Barcelona to doskonała destynacja dla każdego wielbiciela architektury, sztuki i wzornictwa. Na każdym kroku zachwyt budzą fascynujace budynki, klimatyczne zakątki, muzea, galerie, ale i niezwykłe kawiarnie, restauracje oraz obiekty hotelowe.

Mandarin Oriental Hotel warto odwiedzić, nawet jeśli nie ma możliwości przenocowania w nim. Jednym z wielu powodów jest fakt, że jego wnętrza zaprojektowała niekwestionowana królowa współczesnego designu Patricia Urquiola.

Hotel mieści się w zabytkowym budynku, w którym kiedyś znajdowała się siedziba jednego z barcelońskich banków. Surowa fasada kontrastuje z niezwykłym wystrojem, którego przedsmak można poczuć już w imponującym atrium. Wchodząc do niego wprost z ruchliwego bulwaru Paseo de Grazia przenosimy się do zupełnie innego świata. 

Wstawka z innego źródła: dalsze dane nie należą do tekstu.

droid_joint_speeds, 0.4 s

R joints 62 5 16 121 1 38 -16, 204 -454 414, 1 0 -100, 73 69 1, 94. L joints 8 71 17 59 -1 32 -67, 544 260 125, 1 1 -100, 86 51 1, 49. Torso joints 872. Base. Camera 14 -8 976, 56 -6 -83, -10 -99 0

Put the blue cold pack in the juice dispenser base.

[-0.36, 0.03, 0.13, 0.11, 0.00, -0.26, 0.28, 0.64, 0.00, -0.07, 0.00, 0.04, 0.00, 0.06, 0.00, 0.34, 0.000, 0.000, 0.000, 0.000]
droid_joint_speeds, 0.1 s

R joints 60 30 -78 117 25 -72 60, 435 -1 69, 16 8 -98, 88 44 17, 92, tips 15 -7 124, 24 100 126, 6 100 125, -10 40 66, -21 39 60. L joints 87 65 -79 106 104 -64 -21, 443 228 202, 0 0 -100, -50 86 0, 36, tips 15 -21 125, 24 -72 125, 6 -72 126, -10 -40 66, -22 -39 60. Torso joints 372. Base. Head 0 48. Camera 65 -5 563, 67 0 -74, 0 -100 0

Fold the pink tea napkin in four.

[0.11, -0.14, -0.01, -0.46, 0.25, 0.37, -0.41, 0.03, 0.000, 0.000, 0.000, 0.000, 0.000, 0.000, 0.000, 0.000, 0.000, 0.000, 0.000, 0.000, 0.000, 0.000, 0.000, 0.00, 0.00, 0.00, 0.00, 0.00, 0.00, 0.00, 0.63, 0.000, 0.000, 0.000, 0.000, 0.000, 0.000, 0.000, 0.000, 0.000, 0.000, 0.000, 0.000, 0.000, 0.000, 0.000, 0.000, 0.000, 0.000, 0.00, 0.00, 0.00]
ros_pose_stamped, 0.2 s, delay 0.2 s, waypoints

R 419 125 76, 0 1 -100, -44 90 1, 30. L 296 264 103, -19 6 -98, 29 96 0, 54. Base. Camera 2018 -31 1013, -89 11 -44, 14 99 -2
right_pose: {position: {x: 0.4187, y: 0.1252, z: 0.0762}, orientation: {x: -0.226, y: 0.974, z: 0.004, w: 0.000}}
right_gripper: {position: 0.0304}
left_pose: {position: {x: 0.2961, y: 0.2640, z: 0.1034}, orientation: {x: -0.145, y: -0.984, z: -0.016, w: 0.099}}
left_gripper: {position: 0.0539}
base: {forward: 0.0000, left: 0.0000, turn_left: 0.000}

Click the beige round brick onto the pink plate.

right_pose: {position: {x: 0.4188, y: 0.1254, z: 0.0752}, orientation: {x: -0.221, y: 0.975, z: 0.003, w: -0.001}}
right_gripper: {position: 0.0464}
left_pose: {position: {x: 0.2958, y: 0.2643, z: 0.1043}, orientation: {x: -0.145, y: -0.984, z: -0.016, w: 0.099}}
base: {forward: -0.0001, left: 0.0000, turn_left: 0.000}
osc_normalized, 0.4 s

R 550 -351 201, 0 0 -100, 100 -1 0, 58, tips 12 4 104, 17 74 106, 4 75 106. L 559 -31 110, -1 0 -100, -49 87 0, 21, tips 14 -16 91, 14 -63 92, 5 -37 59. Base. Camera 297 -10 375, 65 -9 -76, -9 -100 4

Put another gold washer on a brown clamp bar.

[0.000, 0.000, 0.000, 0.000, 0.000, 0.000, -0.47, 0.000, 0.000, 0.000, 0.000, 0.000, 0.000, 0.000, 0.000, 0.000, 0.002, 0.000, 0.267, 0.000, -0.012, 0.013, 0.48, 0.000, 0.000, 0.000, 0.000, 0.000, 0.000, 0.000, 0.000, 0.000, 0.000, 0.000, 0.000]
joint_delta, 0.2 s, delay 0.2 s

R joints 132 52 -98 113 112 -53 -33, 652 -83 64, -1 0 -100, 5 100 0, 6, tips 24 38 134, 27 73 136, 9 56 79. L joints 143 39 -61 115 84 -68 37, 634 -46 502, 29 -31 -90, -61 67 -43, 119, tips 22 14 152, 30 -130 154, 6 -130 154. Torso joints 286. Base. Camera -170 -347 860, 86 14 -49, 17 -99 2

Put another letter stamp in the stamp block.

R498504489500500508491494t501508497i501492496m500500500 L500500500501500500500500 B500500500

Przestronne, pełne naturalnego światła wnętrza urządzone są bardzo wyrafinowanymi meblami, lampami i tkaninami.

W dużej mierze to obiekty takich marek jak: B&B Italia, Moroso, DePadova czy Flos i w większości są to projekty projektu samej Urquioli, która czuwała nad każdym detalem tego obiektu.

Do dyspozycji gości jest 98 komfortowo wyposażonych pokoi, w których dominują kremy i biele zestawione z awangardowymi meblami i orientalnymi dodatkami. Jasne, dębowe podłogi przykrywają miękkie dywany, które nadają wnętrzom przytulności. Ściany i podłogi nowoczesnych łazienek zdobią efektowne płytki Mutina i mozaiki Bisazza.

W minimalistycznym SPA dominuje ciemna kolorystyka kontrastujaca z bielą naturalnego kamienia i malachitową zielenią basenu.

Prawdziwa perłą hotelu jest tzw. Mimosa Garden czyli ogród urządzony na wewnętrznym dziedzińcu hotelu. Mówi się, że to jeden z "ukrytych skarbów Barcelony". Zaprojektowała go we współpracy z Urquiolą znana architektka krajobrazu Beth Figueras. To pełna kwitnących kwiatów i oryginalnych roślin  ogrodowa przestrzeń całkowicie zintegrowana ze strukturą budynku. Tu naprawdę można odpocząć!